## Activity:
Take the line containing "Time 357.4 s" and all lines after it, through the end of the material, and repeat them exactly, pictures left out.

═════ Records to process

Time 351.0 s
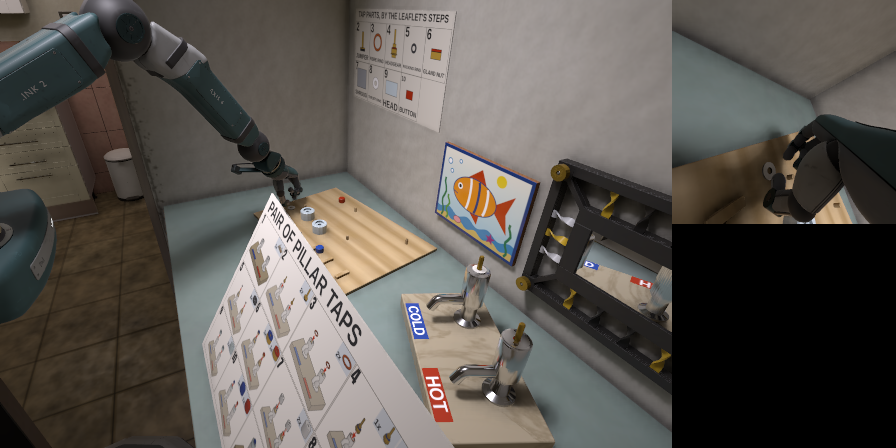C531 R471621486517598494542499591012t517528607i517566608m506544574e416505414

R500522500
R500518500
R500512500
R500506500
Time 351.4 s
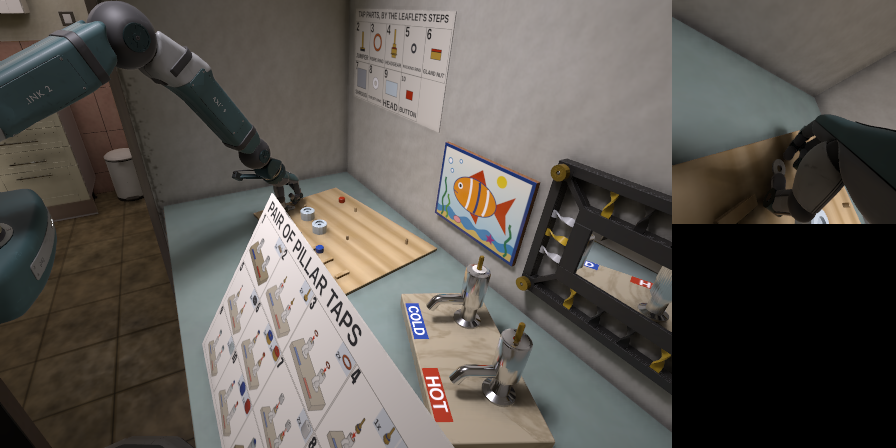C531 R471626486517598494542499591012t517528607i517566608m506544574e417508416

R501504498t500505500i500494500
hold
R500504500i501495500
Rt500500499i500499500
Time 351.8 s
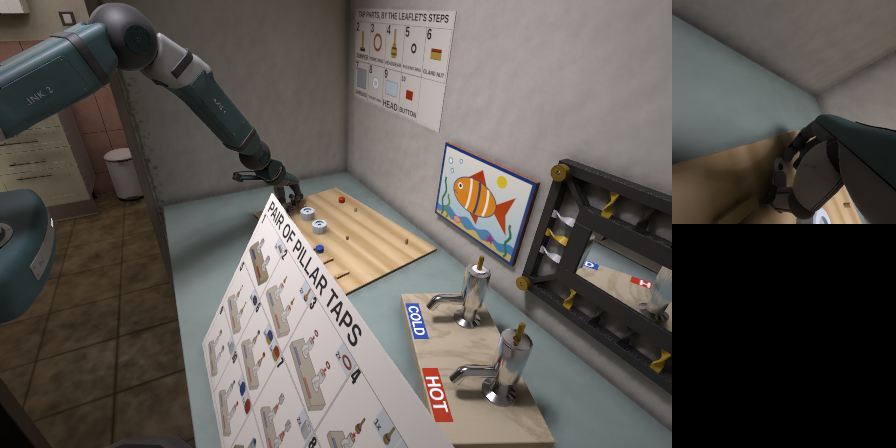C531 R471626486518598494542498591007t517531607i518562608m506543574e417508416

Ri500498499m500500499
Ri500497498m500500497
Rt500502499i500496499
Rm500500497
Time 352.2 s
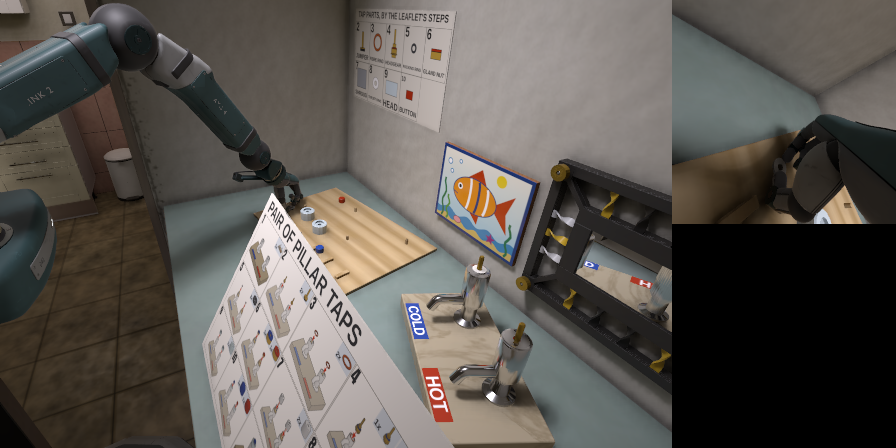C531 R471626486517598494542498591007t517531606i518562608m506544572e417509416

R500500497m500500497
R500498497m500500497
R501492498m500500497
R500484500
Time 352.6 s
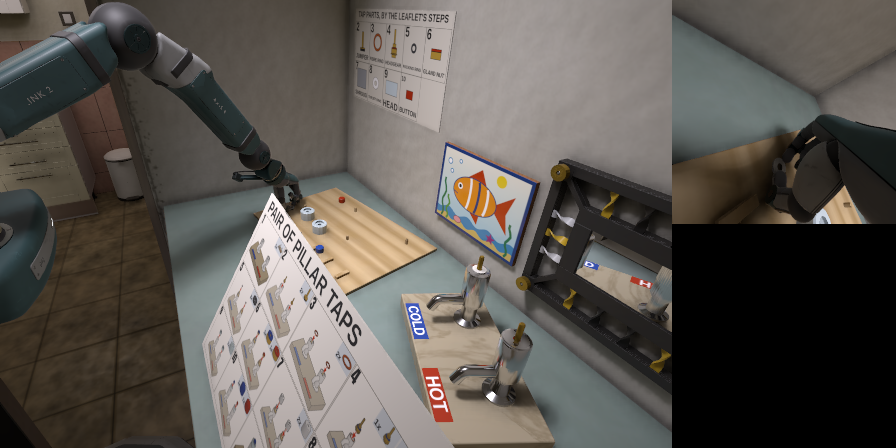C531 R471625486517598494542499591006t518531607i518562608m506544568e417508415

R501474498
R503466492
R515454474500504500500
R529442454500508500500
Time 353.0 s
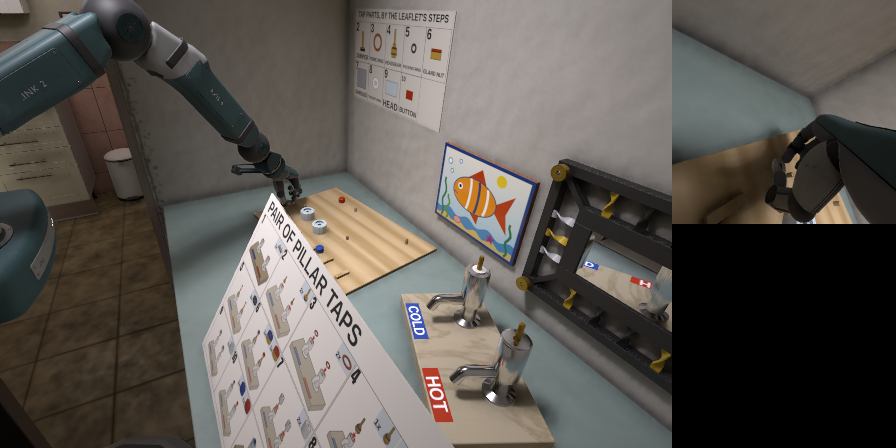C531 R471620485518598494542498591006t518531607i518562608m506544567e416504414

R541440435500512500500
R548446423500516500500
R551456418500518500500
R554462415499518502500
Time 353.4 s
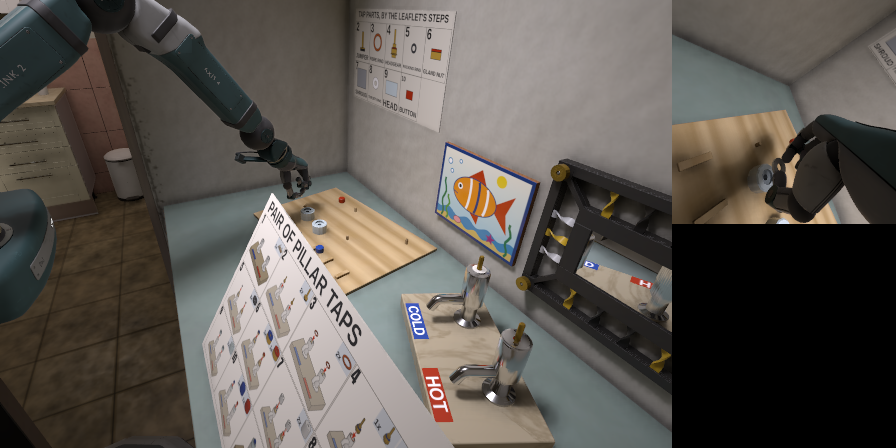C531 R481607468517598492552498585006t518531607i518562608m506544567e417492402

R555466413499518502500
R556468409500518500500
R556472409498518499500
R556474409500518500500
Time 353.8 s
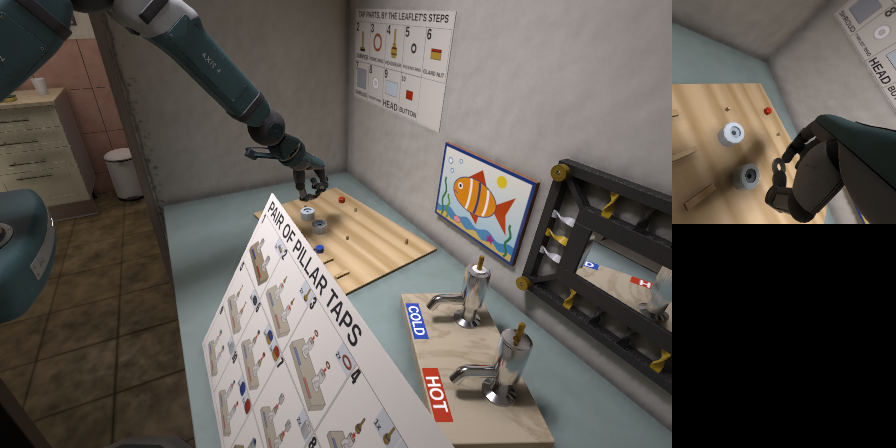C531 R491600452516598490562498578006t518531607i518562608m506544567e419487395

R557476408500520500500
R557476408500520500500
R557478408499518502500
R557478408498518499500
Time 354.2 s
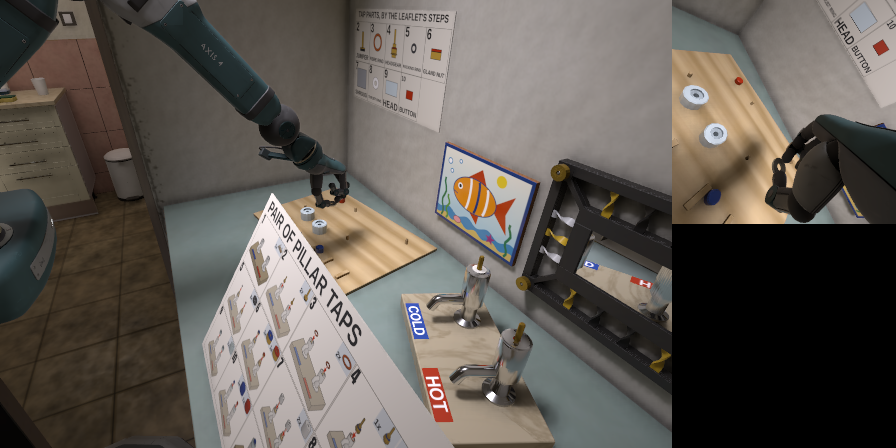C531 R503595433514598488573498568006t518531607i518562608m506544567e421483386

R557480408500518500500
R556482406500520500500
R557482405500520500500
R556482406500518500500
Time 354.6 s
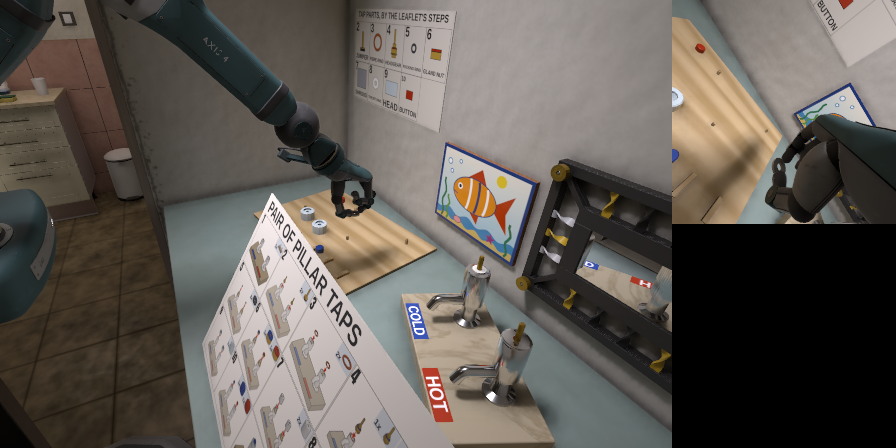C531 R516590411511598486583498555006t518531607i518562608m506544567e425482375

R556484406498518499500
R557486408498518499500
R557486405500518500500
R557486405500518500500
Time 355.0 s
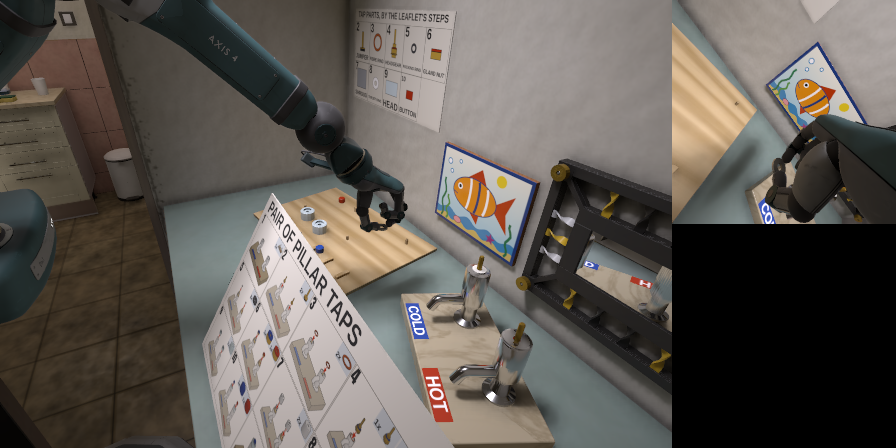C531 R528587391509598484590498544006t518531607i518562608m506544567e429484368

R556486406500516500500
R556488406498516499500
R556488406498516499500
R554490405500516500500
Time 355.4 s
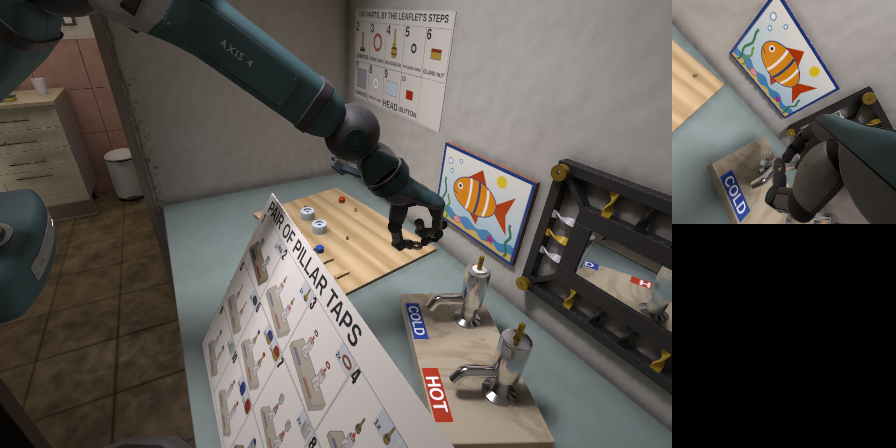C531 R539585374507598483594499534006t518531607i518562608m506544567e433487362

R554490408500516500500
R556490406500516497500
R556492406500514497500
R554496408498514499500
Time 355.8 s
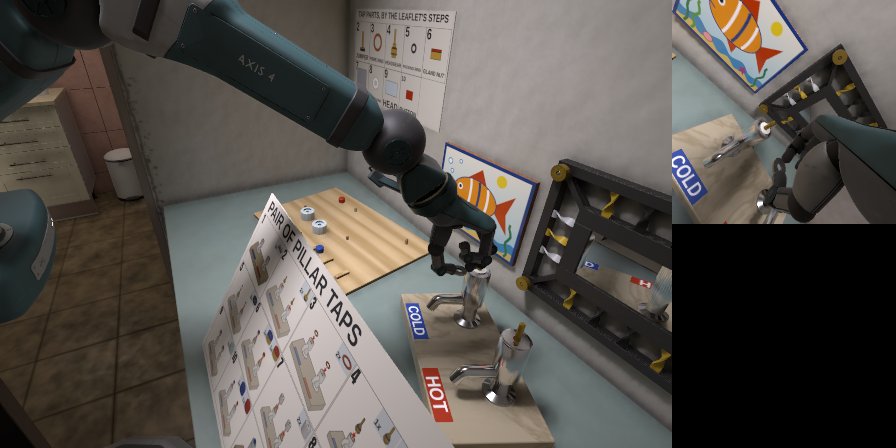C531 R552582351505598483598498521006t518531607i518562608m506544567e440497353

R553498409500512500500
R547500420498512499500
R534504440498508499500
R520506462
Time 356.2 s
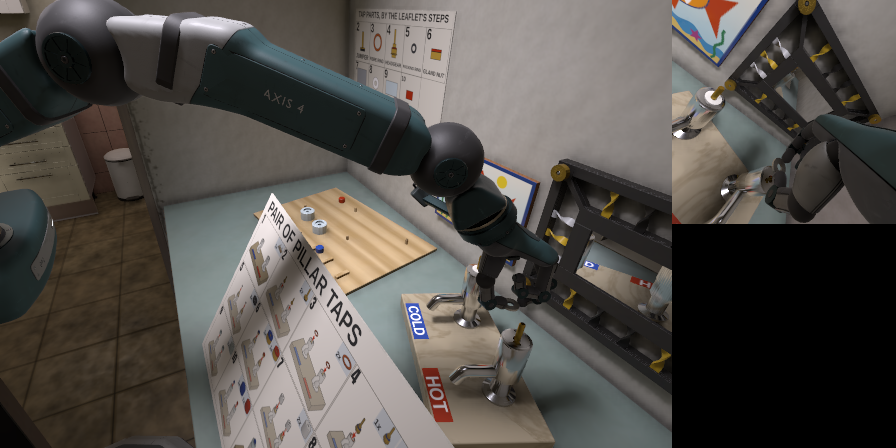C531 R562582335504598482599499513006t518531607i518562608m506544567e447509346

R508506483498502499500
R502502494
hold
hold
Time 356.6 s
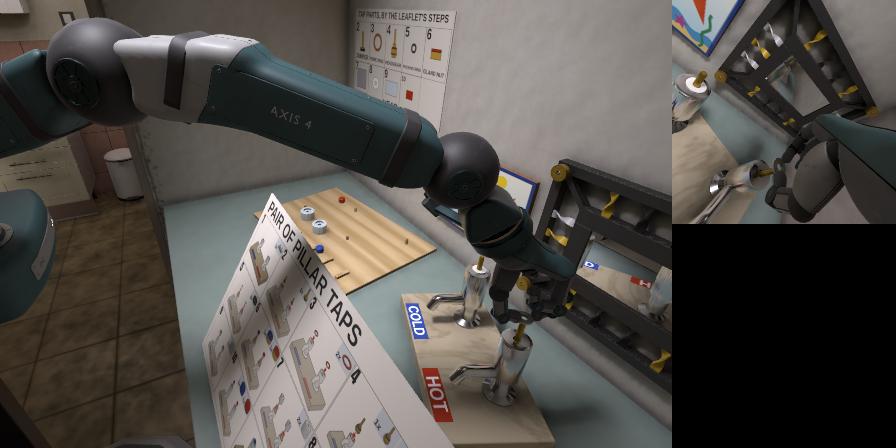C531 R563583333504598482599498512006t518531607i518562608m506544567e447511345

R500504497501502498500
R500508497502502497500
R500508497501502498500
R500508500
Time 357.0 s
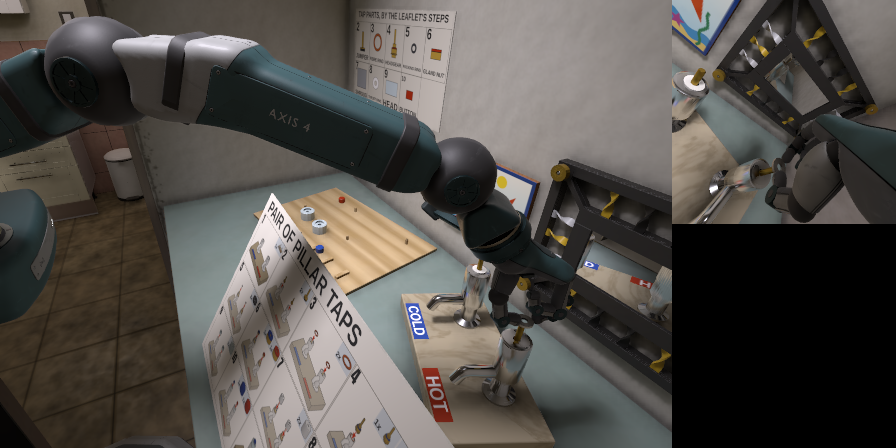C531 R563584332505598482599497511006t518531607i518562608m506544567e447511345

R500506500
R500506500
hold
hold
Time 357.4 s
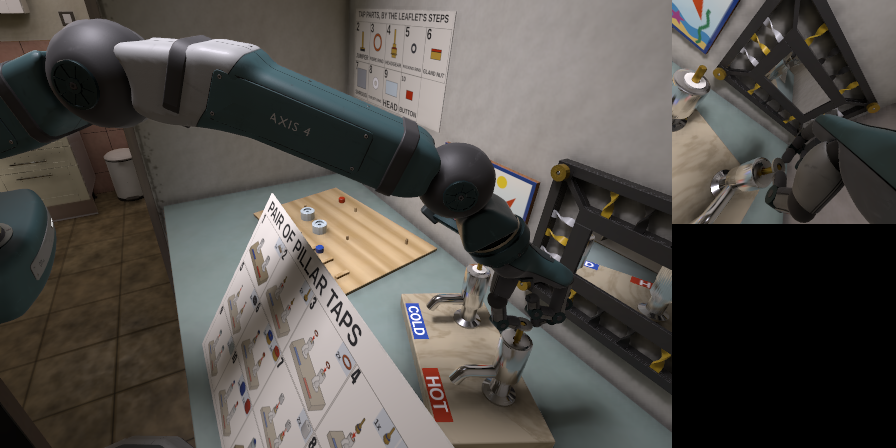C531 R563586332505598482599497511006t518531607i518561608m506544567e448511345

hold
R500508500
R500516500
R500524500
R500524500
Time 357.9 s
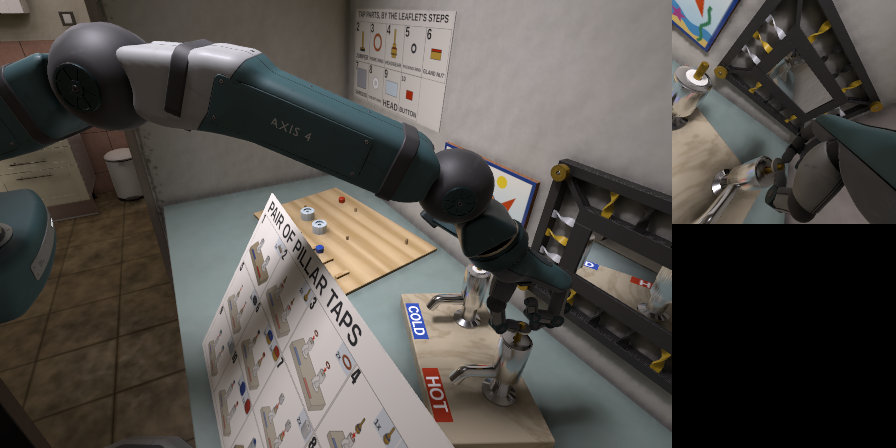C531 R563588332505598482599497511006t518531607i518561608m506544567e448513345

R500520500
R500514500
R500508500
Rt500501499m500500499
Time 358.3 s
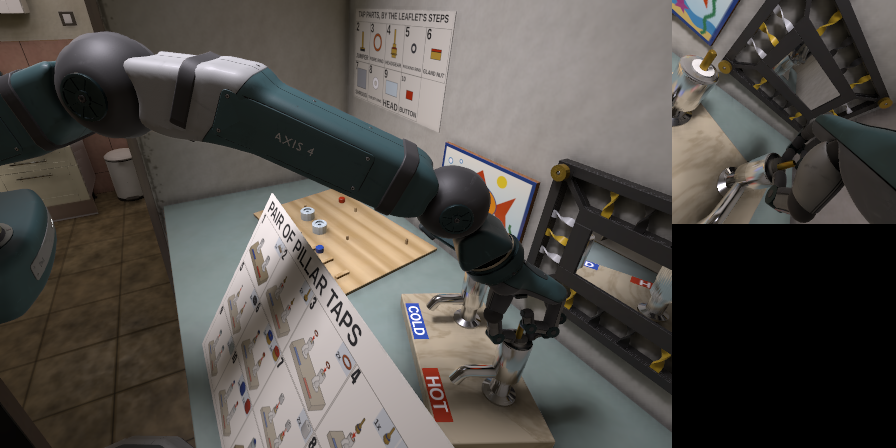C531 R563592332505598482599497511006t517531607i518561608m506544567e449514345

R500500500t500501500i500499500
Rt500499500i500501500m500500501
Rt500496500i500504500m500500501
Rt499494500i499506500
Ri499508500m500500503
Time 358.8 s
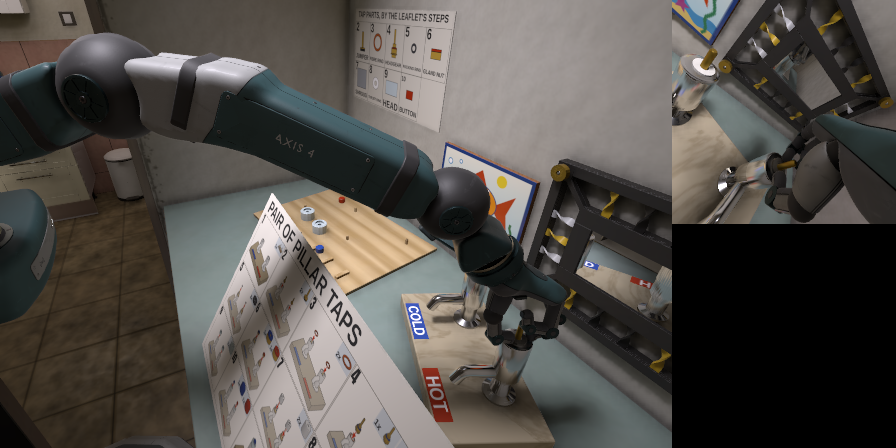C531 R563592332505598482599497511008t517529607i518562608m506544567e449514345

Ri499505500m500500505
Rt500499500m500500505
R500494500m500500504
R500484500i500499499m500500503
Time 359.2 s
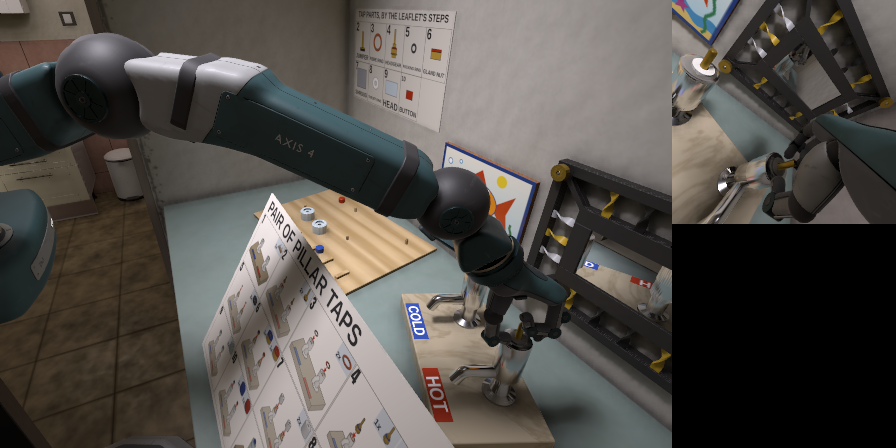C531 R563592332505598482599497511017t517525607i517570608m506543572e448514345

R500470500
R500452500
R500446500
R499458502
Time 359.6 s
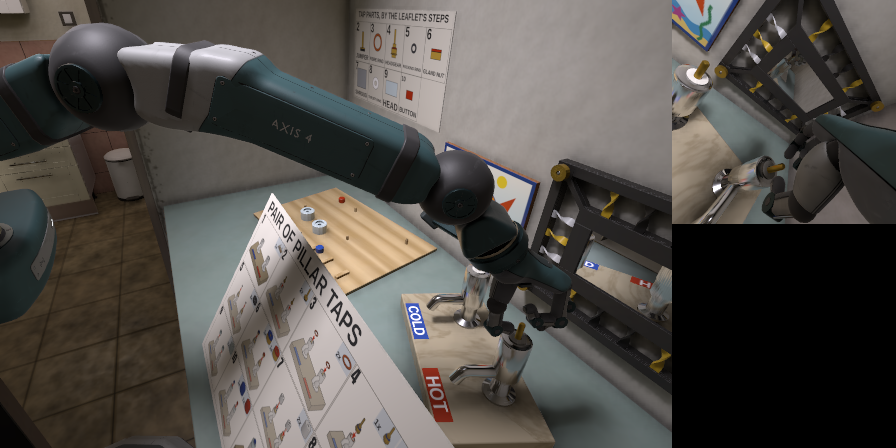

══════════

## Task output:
Time 357.4 s
C531 R563586332505598482599497511006t518531607i518561608m506544567e448511345

hold
R500508500
R500516500
R500524500
R500524500
Time 357.9 s
C531 R563588332505598482599497511006t518531607i518561608m506544567e448513345

R500520500
R500514500
R500508500
Rt500501499m500500499
Time 358.3 s
C531 R563592332505598482599497511006t517531607i518561608m506544567e449514345

R500500500t500501500i500499500
Rt500499500i500501500m500500501
Rt500496500i500504500m500500501
Rt499494500i499506500
Ri499508500m500500503
Time 358.8 s
C531 R563592332505598482599497511008t517529607i518562608m506544567e449514345

Ri499505500m500500505
Rt500499500m500500505
R500494500m500500504
R500484500i500499499m500500503
Time 359.2 s
C531 R563592332505598482599497511017t517525607i517570608m506543572e448514345

R500470500
R500452500
R500446500
R499458502
Time 359.6 s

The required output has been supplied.